This script (attempts to) sort .gtf files in the following manner:
-
sort by chromosome (keeping the order they are encountered in)
-
sort all entries within a chromosome by gene start position (if no gene_id, use the entry's own start position)
--> this means, if e.g. gene 1 and 2 overlap, all entries associated with gene 1 should come before gene 2, even if e.g. the start position of the last exon of gene 1 is later than the start of gene 2
-
sort all entries within the same gene start position (either same gene or two genes with same start) by transcript start position (or its ownstart position if no transcript_id)

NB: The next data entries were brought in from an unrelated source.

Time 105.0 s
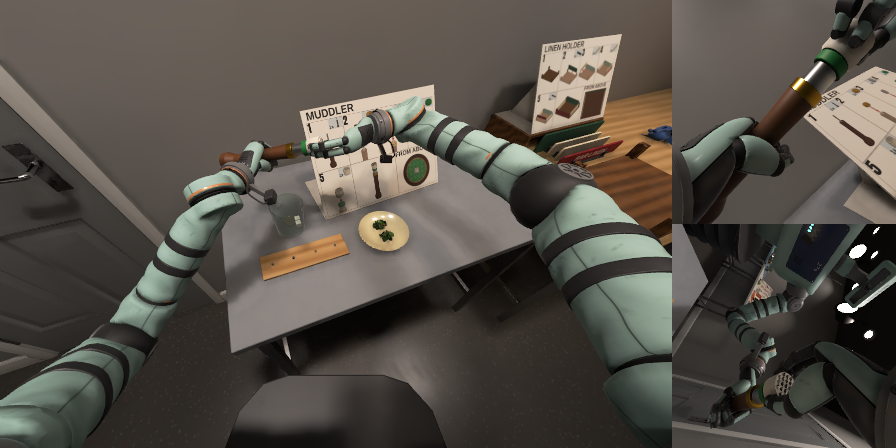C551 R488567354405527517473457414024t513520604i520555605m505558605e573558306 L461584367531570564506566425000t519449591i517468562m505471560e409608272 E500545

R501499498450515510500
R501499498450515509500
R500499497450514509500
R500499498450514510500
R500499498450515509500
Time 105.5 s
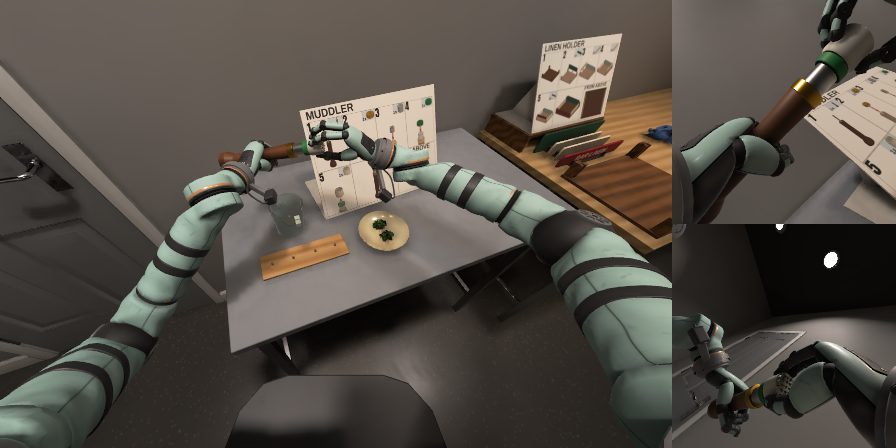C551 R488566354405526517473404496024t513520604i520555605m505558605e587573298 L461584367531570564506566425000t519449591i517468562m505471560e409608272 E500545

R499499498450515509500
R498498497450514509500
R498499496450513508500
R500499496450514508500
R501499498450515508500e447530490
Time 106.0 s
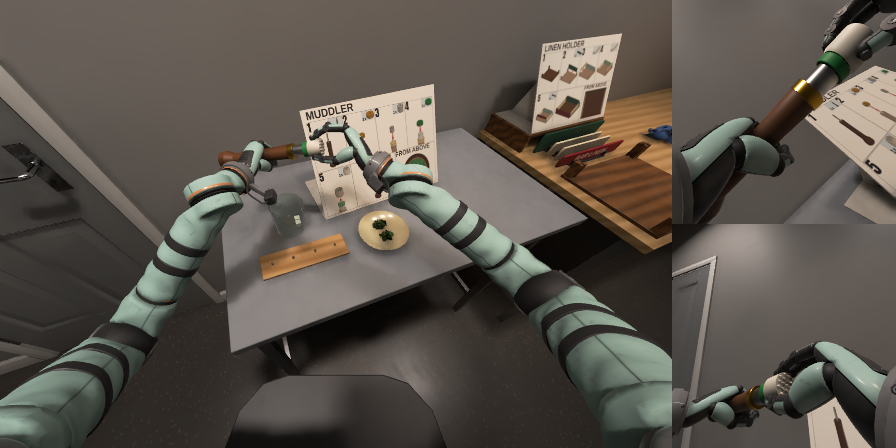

--> same logic but on transcript level; tie between gene entry and its transcripts with the same start position
-
sort by gene_id
--> for genes with the same start position, sort them (and all entries belonging to them) by their ID alphanumerically
-
sort by transcript_id
--> same logic but on transcript level; tie between: gene entry + first transcript + all its exons
-
sort by start position of the entry itself
--> puts exons of the transcript in order
-
sort by kind of entry, where gene > transcript > others > exon
--> puts entries with remaining ties in order so gene is on top, then its first transcript, then any other entries associated with the transcript, then its first exon
-
remaining ties between entries that are not "gene", "transcript", or "exon", are resolved by alphanumerically sorting the entry type, so e.g. "CDS" will be before "start_codon".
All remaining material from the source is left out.